Drôle de silence, petit rappel historique et chocolatiers artisanaux

Etrange, tout de même, le silence des chocolatiers suite à l’étude. Les seuls qui réagissent sont Marcolini et Gerbaut. Vous me direz : « normal, ce sont les plus mal lotis de l’étude ! » Ce sont pourtant de vrais « chocolatiers artisanaux », même si le mot « artisan » peut être tourné à toutes les sauces.
publié le 23.12.2012

 

Autrefois, les chocolatiers se procuraient les fèves de cacao, matière première nécessaire à leur travail, au port d’Anvers, qu’ils torréfiaient pour faire leur chocolat. Le secteur a depuis fortement évolué. L’achat des fèves et le contact direct avec les producteurs a été pris en main par quelques multinationales qui proposent à l’ensemble des chocolatiers ce que le métier appelle des « couvertures », soit des bases que chaque chocolatier travaille à sa façon. Si l’on compare ceci au secteur du vin, c’est un peu comme si les vignerons devaient, pour faire leur vin, partir d’un « jus de base » que leur proposeraient quelques négociants contrôlant l’achat des raisins et un premier pressage. Une pratique inimaginable dans le monde du vin, mais devenue la règle dans le secteur du chocolat.

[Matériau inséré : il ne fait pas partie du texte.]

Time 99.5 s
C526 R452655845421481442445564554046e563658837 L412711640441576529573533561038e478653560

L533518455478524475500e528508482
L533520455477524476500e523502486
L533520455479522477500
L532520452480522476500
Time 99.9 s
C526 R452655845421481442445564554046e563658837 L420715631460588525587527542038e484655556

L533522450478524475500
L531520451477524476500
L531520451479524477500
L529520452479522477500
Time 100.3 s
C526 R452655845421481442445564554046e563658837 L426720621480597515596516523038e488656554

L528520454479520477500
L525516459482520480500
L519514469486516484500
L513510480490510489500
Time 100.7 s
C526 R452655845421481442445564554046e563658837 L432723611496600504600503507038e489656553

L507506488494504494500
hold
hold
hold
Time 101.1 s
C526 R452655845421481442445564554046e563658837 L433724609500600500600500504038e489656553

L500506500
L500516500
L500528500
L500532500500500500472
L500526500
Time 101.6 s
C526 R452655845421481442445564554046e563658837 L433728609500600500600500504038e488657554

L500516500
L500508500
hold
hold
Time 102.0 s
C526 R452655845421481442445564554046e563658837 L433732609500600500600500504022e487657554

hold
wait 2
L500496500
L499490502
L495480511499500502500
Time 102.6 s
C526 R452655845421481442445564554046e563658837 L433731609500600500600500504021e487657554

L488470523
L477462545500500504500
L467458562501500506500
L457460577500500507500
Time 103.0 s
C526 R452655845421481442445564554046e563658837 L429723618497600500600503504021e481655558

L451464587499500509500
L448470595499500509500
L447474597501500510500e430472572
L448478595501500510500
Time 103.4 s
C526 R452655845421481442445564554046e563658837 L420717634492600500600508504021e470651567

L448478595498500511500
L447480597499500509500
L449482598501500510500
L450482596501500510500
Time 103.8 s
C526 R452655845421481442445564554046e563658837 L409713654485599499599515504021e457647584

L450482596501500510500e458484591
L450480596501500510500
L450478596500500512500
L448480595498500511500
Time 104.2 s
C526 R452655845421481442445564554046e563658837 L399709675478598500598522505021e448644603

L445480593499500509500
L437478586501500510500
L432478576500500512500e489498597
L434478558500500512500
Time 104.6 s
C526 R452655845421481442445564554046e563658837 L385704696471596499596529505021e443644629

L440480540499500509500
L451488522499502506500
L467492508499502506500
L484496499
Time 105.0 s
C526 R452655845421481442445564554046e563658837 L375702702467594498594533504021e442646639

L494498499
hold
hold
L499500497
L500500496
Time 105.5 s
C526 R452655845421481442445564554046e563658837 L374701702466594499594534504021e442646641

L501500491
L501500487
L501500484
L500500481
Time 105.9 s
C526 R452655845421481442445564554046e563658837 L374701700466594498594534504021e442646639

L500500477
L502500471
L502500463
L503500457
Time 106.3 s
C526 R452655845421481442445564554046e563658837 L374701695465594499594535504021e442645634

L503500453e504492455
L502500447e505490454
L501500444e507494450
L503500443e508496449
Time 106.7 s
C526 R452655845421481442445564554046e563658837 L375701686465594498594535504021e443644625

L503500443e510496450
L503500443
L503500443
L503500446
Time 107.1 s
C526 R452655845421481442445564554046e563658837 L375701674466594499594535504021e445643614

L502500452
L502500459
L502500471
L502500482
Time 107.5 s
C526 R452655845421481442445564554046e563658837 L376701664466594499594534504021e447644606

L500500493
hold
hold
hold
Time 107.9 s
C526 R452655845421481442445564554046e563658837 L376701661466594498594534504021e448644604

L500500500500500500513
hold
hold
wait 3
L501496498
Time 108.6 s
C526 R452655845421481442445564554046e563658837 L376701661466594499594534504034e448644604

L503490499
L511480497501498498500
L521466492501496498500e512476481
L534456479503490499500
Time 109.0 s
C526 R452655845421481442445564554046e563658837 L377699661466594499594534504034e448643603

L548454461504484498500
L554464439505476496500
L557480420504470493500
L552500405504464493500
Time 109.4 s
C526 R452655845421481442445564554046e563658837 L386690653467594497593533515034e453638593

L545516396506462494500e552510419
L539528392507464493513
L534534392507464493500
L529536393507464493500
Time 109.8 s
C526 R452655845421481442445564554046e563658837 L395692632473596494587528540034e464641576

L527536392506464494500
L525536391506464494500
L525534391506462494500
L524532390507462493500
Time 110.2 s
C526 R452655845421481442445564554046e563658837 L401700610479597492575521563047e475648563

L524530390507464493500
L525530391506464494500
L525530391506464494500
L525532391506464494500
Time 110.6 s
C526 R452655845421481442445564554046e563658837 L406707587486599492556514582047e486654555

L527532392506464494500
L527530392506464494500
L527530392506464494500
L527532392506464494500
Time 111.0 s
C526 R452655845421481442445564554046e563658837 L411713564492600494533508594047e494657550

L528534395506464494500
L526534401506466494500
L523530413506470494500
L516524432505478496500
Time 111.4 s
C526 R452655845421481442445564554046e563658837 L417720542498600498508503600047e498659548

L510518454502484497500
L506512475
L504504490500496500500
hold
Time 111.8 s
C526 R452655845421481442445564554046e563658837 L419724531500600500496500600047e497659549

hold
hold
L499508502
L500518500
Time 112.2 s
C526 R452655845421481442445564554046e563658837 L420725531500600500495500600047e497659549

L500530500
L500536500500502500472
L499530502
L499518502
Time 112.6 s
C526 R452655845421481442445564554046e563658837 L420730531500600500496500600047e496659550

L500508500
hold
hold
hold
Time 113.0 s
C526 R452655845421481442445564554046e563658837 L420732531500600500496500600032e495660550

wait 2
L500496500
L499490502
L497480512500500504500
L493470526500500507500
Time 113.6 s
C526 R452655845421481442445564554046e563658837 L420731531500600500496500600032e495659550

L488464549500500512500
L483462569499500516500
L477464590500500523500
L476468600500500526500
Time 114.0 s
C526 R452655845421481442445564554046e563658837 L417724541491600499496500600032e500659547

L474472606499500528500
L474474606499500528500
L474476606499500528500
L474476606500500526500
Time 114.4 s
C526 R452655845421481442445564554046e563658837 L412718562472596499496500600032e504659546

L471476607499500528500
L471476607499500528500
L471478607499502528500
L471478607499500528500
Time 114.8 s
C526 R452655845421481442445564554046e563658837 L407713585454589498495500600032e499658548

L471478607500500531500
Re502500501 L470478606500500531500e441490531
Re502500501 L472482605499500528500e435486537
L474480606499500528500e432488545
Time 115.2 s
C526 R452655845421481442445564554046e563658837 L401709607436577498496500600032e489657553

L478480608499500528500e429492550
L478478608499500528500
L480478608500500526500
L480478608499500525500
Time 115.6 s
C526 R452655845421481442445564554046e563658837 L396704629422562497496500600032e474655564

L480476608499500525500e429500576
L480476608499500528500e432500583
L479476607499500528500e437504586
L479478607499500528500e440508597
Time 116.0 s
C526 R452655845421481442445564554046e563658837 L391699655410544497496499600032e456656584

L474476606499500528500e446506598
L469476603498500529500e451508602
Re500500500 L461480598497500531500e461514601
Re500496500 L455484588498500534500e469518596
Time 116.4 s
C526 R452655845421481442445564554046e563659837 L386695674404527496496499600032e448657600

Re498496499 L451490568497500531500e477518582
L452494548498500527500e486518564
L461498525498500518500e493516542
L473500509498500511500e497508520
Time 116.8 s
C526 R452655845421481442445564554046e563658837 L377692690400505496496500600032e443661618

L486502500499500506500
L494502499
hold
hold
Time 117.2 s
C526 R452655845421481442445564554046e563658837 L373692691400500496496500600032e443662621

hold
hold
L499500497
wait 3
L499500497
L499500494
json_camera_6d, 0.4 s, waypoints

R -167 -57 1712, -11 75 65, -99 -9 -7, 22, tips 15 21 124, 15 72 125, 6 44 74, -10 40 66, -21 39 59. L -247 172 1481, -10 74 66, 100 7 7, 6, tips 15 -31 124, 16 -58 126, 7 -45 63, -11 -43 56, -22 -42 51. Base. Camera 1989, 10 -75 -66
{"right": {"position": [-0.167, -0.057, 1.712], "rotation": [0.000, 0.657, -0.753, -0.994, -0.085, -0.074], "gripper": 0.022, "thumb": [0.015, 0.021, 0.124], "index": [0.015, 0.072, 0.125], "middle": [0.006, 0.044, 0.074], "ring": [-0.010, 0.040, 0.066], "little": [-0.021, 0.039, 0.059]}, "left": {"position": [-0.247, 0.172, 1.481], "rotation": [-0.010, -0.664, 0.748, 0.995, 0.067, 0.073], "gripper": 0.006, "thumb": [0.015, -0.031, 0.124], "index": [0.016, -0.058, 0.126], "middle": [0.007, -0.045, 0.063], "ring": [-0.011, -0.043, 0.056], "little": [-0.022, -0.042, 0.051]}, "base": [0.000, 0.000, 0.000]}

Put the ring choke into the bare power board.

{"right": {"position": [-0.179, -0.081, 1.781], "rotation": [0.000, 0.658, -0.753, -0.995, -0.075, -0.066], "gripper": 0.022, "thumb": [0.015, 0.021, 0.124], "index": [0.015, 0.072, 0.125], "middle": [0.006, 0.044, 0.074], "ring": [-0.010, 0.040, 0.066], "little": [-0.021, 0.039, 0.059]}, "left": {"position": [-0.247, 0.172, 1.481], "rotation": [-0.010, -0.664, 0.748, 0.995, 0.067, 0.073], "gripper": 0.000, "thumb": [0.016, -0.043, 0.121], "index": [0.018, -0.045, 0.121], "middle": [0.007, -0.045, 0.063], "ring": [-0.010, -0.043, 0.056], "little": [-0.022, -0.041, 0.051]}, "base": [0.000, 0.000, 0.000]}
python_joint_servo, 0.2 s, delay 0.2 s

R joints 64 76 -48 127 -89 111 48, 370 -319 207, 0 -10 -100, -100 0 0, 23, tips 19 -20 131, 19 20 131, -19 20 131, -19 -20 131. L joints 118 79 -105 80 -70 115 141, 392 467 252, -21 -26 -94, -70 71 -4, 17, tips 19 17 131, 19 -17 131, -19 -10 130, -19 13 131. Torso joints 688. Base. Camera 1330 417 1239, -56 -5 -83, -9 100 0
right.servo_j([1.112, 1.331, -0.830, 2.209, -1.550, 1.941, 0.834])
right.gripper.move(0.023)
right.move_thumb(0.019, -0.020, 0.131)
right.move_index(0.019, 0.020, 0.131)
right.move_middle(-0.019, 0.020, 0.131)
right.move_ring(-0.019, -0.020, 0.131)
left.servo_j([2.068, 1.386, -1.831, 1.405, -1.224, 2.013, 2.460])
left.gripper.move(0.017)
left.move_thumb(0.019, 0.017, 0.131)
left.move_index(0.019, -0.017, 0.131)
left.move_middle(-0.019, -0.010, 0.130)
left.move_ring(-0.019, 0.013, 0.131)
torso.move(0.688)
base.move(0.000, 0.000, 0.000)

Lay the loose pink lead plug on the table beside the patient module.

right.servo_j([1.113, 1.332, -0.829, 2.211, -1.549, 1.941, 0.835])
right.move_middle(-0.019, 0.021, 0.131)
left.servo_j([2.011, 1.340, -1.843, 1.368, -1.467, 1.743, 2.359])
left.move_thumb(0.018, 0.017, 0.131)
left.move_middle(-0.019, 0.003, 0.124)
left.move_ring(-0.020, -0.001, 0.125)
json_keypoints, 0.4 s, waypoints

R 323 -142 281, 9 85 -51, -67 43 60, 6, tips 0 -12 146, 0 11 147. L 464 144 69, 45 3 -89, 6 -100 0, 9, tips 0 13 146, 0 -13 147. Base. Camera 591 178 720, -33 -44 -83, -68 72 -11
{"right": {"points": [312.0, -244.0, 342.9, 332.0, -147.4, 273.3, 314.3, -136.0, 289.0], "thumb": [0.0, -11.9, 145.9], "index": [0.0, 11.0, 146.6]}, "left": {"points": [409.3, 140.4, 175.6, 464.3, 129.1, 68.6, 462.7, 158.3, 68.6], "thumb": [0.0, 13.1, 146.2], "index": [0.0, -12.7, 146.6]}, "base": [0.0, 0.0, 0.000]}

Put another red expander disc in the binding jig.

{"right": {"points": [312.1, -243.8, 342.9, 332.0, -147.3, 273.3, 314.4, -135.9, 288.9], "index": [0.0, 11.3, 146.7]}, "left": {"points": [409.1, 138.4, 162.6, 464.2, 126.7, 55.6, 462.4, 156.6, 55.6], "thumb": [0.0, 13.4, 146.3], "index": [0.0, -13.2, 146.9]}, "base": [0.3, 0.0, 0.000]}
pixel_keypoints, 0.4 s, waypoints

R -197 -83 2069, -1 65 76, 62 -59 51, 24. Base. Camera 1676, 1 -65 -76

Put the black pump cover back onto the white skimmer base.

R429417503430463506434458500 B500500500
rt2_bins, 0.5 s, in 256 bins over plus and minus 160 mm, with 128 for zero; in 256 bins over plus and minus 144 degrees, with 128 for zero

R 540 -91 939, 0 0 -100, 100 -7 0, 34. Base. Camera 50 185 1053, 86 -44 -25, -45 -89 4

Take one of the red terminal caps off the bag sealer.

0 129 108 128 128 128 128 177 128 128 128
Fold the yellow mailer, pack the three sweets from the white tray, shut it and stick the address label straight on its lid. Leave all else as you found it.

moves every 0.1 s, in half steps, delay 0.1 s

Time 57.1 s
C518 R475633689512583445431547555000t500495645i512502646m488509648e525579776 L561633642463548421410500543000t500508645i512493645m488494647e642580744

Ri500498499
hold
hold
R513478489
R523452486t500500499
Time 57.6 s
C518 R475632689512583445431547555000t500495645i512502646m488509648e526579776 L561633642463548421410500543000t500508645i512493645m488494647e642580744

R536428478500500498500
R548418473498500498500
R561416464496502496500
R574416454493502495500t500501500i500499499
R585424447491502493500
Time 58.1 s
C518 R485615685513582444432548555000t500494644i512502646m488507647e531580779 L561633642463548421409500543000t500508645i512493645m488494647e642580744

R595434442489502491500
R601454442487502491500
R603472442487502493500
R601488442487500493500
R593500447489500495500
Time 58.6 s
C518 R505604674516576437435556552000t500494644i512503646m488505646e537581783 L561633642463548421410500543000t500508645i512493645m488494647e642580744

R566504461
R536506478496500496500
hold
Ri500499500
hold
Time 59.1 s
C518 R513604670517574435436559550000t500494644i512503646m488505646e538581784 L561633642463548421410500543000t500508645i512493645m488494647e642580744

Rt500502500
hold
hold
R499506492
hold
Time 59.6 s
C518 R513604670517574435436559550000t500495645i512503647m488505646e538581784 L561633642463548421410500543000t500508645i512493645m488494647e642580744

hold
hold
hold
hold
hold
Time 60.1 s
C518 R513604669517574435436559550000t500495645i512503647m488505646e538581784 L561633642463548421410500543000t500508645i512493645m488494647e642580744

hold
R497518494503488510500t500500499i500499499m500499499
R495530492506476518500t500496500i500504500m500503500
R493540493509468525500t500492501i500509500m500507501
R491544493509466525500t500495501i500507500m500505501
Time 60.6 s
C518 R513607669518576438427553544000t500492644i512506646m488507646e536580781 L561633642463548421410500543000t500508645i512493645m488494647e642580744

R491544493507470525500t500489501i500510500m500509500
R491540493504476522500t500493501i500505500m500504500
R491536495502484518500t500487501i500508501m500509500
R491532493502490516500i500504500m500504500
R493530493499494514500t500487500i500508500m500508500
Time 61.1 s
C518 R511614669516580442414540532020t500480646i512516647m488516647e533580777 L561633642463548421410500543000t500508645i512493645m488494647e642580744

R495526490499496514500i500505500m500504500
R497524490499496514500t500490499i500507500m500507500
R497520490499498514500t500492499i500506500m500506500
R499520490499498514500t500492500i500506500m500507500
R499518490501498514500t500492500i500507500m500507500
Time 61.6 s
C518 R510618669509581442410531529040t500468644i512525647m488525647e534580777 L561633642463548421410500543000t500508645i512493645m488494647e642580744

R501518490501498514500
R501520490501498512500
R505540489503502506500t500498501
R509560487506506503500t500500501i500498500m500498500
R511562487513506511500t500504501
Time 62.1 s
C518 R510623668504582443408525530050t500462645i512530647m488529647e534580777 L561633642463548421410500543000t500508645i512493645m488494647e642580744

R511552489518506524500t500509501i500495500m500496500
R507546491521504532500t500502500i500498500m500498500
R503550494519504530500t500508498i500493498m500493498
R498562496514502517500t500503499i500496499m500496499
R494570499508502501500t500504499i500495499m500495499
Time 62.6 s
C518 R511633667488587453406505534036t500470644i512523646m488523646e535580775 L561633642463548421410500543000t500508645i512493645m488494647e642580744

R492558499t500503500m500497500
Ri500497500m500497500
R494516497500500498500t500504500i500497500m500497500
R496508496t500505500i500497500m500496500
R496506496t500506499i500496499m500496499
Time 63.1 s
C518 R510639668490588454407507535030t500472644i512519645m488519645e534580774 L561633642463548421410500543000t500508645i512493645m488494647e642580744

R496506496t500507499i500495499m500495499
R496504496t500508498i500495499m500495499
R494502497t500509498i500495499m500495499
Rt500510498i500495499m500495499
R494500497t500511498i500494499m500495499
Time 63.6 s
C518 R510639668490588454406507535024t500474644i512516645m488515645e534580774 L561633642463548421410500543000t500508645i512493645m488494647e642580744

En Belgique, deux industriels gèrent l’achat de fèves : Callebaut, dominant, et Belcolade, qui contrôleraient près de 95 % des importations sur notre pays, torréfiant les fèves pour proposer leurs couvertures, à prix divers selon la qualité, l’origine, les cours, etc. A peu près tous les chocolatiers belges partent de leurs couvertures, certains s’affichant étrangement comme « artisan » et « ambassadeur » de ces multinationales. Ce qui est assez dingue, c’est que certains retouchent à peine ces couvertures, mais les proposent à des prix injustifiés, le packaging faisant la différence (on y reviendra).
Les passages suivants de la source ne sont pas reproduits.